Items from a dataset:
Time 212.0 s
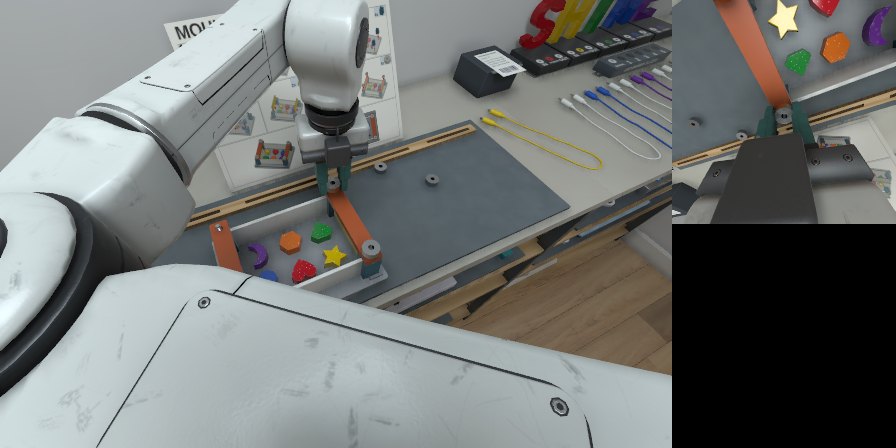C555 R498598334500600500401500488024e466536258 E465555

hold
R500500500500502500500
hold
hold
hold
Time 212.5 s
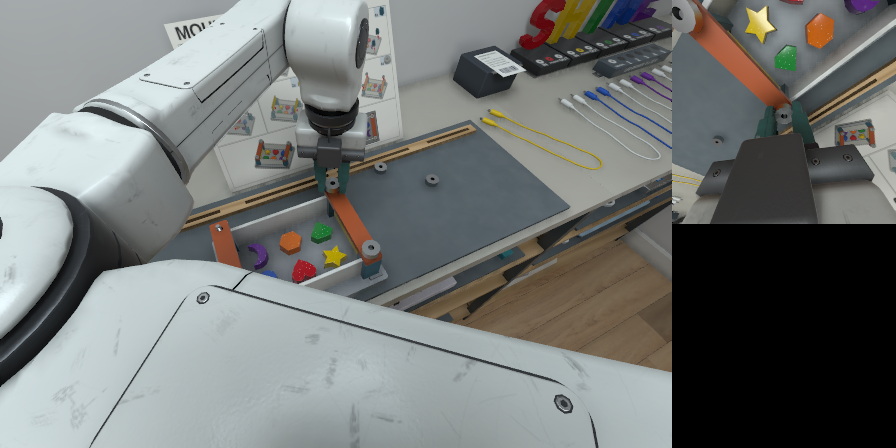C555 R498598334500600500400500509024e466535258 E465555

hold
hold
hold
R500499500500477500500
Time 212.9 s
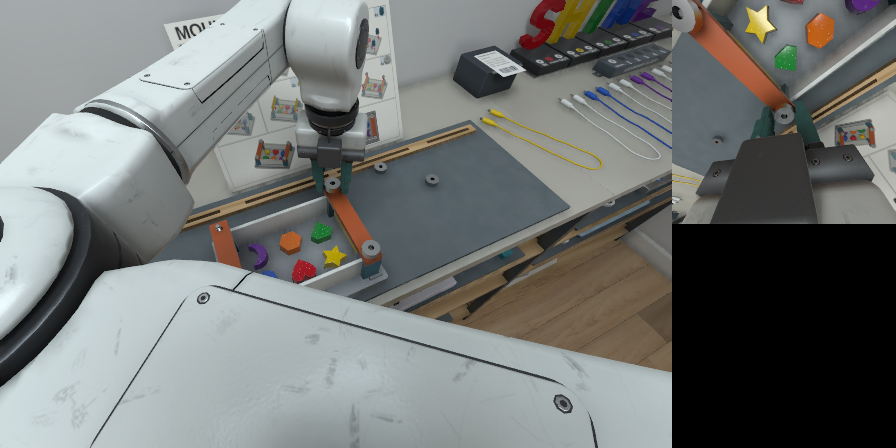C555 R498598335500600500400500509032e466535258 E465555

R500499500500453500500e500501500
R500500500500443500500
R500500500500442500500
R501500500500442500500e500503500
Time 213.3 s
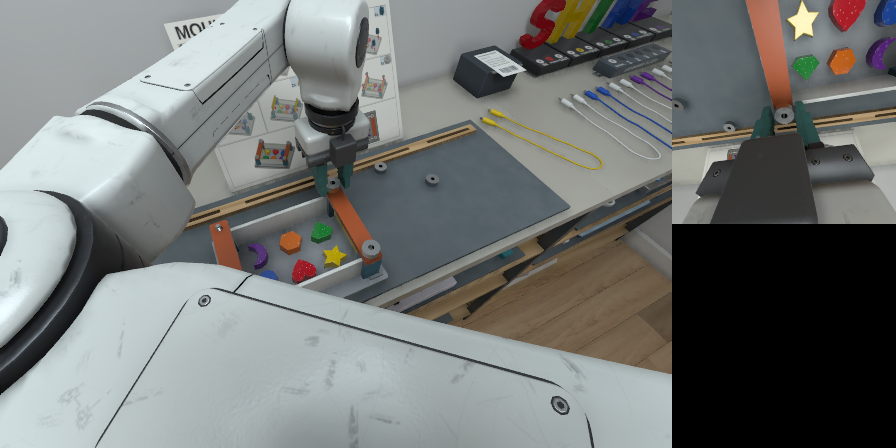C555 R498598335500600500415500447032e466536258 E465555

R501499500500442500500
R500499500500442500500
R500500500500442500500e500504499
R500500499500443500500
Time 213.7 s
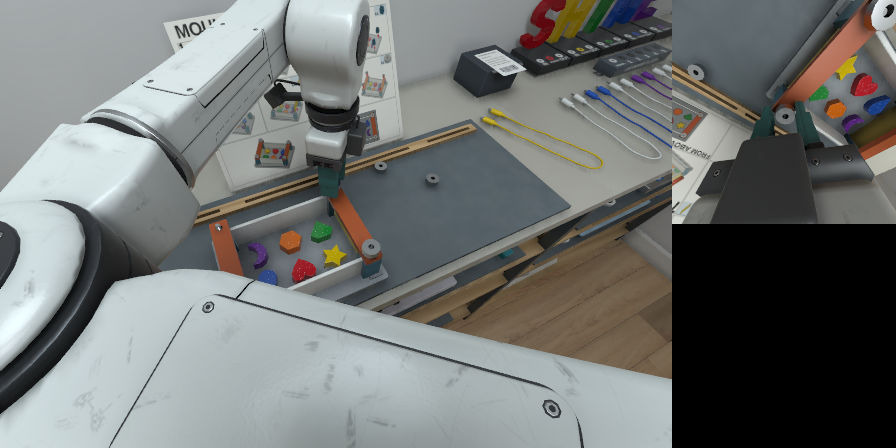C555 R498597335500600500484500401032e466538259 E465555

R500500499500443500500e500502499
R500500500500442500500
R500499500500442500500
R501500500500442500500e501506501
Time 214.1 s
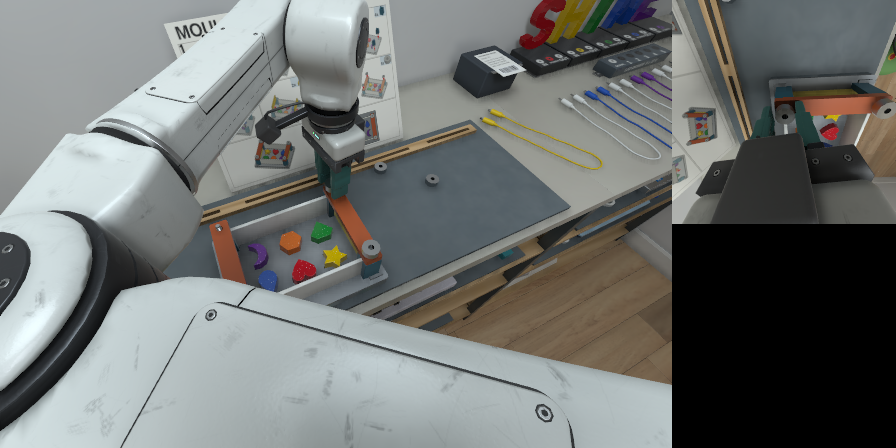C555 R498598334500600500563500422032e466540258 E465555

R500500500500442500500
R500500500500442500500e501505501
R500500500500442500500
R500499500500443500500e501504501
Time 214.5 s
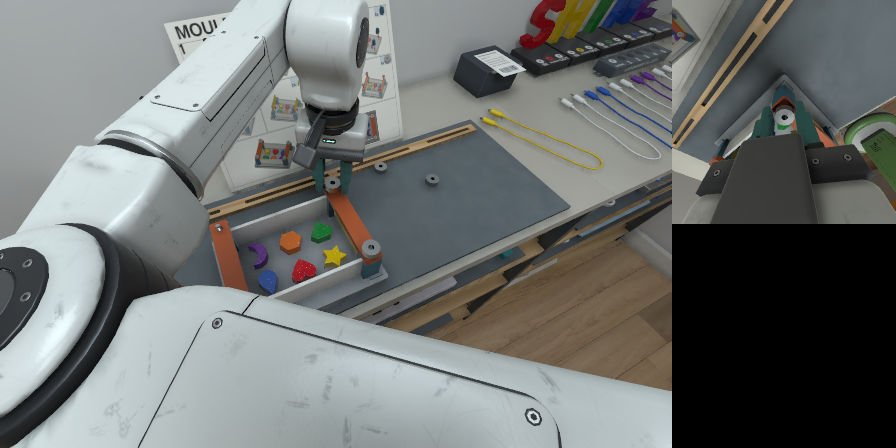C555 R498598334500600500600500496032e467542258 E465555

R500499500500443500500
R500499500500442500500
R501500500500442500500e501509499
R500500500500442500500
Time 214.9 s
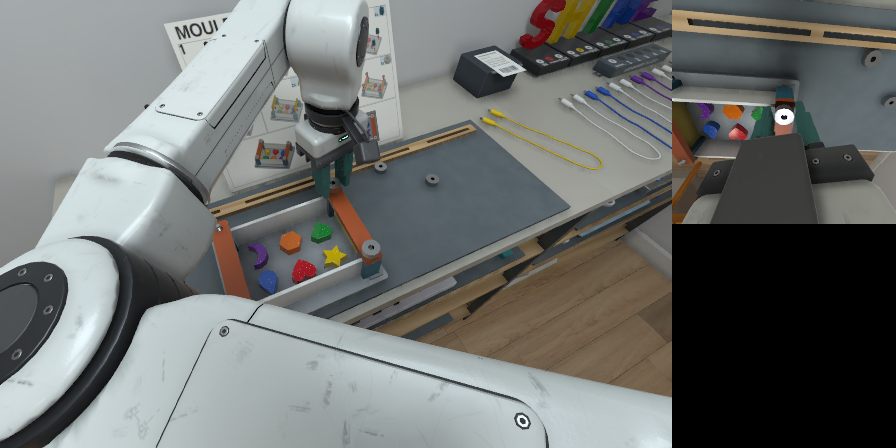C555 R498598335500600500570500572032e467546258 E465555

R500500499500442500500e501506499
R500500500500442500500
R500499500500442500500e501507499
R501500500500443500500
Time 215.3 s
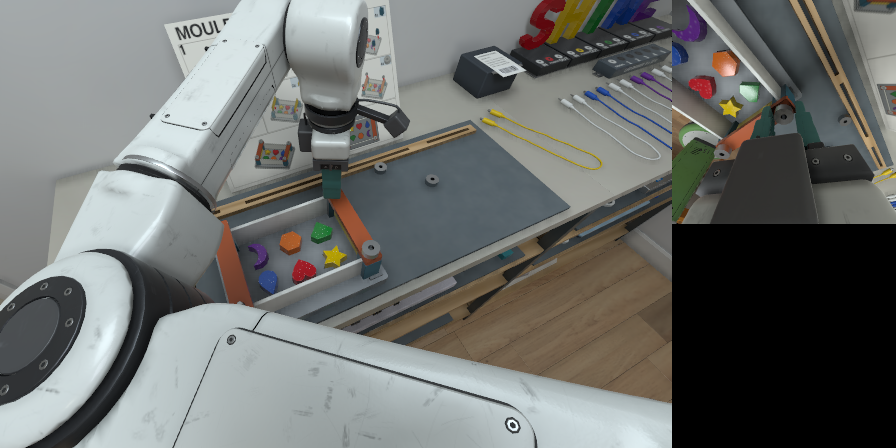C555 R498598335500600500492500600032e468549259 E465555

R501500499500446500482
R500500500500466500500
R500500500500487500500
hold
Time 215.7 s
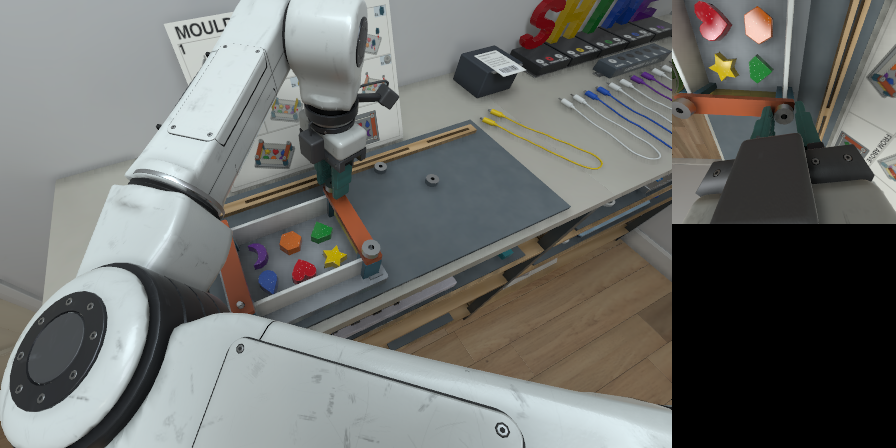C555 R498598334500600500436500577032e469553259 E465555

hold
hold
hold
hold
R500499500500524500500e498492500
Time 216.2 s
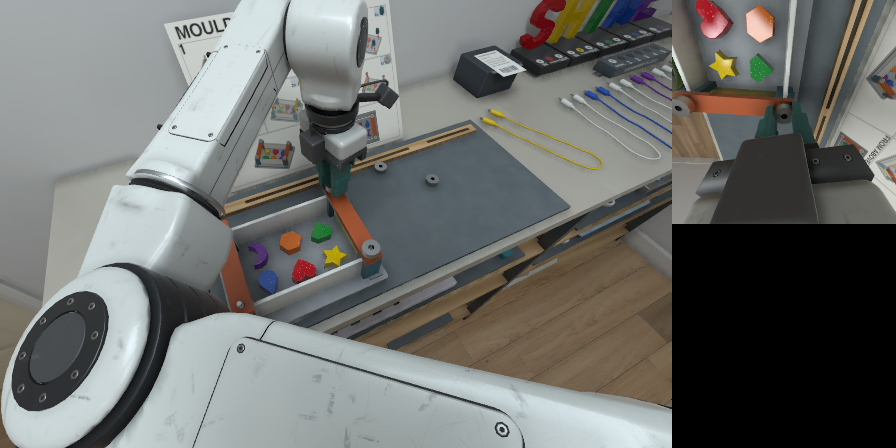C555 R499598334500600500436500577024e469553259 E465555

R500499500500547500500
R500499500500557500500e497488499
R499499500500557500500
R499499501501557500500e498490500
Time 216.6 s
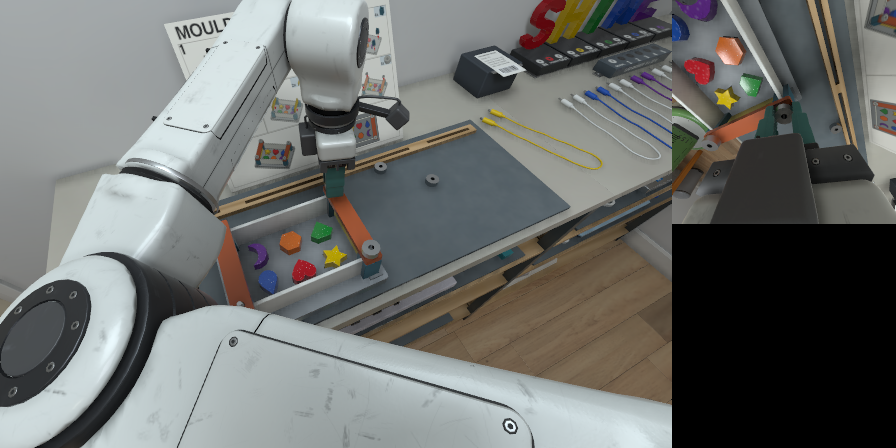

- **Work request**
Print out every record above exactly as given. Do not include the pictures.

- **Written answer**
Time 212.0 s
C555 R498598334500600500401500488024e466536258 E465555

hold
R500500500500502500500
hold
hold
hold
Time 212.5 s
C555 R498598334500600500400500509024e466535258 E465555

hold
hold
hold
R500499500500477500500
Time 212.9 s
C555 R498598335500600500400500509032e466535258 E465555

R500499500500453500500e500501500
R500500500500443500500
R500500500500442500500
R501500500500442500500e500503500
Time 213.3 s
C555 R498598335500600500415500447032e466536258 E465555

R501499500500442500500
R500499500500442500500
R500500500500442500500e500504499
R500500499500443500500
Time 213.7 s
C555 R498597335500600500484500401032e466538259 E465555

R500500499500443500500e500502499
R500500500500442500500
R500499500500442500500
R501500500500442500500e501506501
Time 214.1 s
C555 R498598334500600500563500422032e466540258 E465555

R500500500500442500500
R500500500500442500500e501505501
R500500500500442500500
R500499500500443500500e501504501
Time 214.5 s
C555 R498598334500600500600500496032e467542258 E465555

R500499500500443500500
R500499500500442500500
R501500500500442500500e501509499
R500500500500442500500
Time 214.9 s
C555 R498598335500600500570500572032e467546258 E465555

R500500499500442500500e501506499
R500500500500442500500
R500499500500442500500e501507499
R501500500500443500500
Time 215.3 s
C555 R498598335500600500492500600032e468549259 E465555

R501500499500446500482
R500500500500466500500
R500500500500487500500
hold
Time 215.7 s
C555 R498598334500600500436500577032e469553259 E465555

hold
hold
hold
hold
R500499500500524500500e498492500
Time 216.2 s
C555 R499598334500600500436500577024e469553259 E465555

R500499500500547500500
R500499500500557500500e497488499
R499499500500557500500
R499499501501557500500e498490500
Time 216.6 s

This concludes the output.